Por conseguinte, é importante informar o paciente muito antes da terapia e discutir todos os efeitos secundários relevantes a serem esperados. É essencial prestar especial atenção à fertilidade neste grupo etário e às possibilidades de preservação da fertilidade com aconselhamento numa instalação qualificada para o efeito.
Cuidados de acompanhamento: Os cuidados de acompanhamento do AYA com terapia do cancro sobrevivente devem ser para toda a vida. Dependendo da terapia efectuada, estes pacientes têm um risco acrescido para toda a vida, em particular para efeitos cardíacos, pulmonares e endócrinos tardios, bem como um risco acrescido de desenvolver uma segunda malignidade. Por conseguinte, é importante ter um bom plano de acompanhamento e educar o paciente para que se preste atenção não só a uma boa prevenção secundária mas também a uma boa prevenção primária. Além disso, deve tentar-se não estigmatizar e perturbar o paciente realmente saudável através das visitas de acompanhamento regulares. Apesar das consultas regulares com o médico, ele deve ser capaz de levar uma vida tão normal quanto possível. Seria desejável, como já está estabelecido nos Países Baixos e no Reino Unido, criar uma estrutura de cuidados separada para este grupo de pacientes com cuidados ambulatórios e de internamento numa abordagem inter ou multidisciplinar [16].
Mensagens Take-Home
- Há ainda necessidade de melhorar o diagnóstico, a terapia e os cuidados.

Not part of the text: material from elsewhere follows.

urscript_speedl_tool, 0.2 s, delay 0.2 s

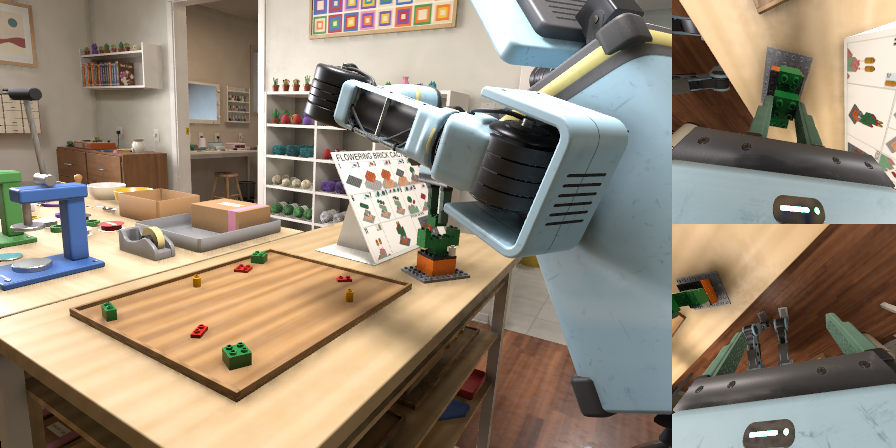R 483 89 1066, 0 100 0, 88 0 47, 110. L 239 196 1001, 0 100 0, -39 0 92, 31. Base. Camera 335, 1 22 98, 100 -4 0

- A terapia e os cuidados devem, se possível, ter lugar em centros especializados. A transição para a oncologia adulta deve ser bem gerida e regulada.
- Os adolescentes e jovens adultos que desenvolvem cancro têm um elevado risco de efeitos tardios (cumulativo >70%). Por conseguinte, devem ser prestados cuidados de acompanhamento consistentes muito tempo após o acompanhamento efectivo do tumor.
- Aftercare significa prevenção: deve ser dada especial atenção às consequências a longo prazo. Neste contexto, a educação do paciente no sentido da prevenção primária, secundária e terciária também entra em foco.
Literatura:
- Hughes N, Stark D: A gestão de adolescentes e jovens adultos com cancro. Cancer Treat Rev 2018; 67: 45-53.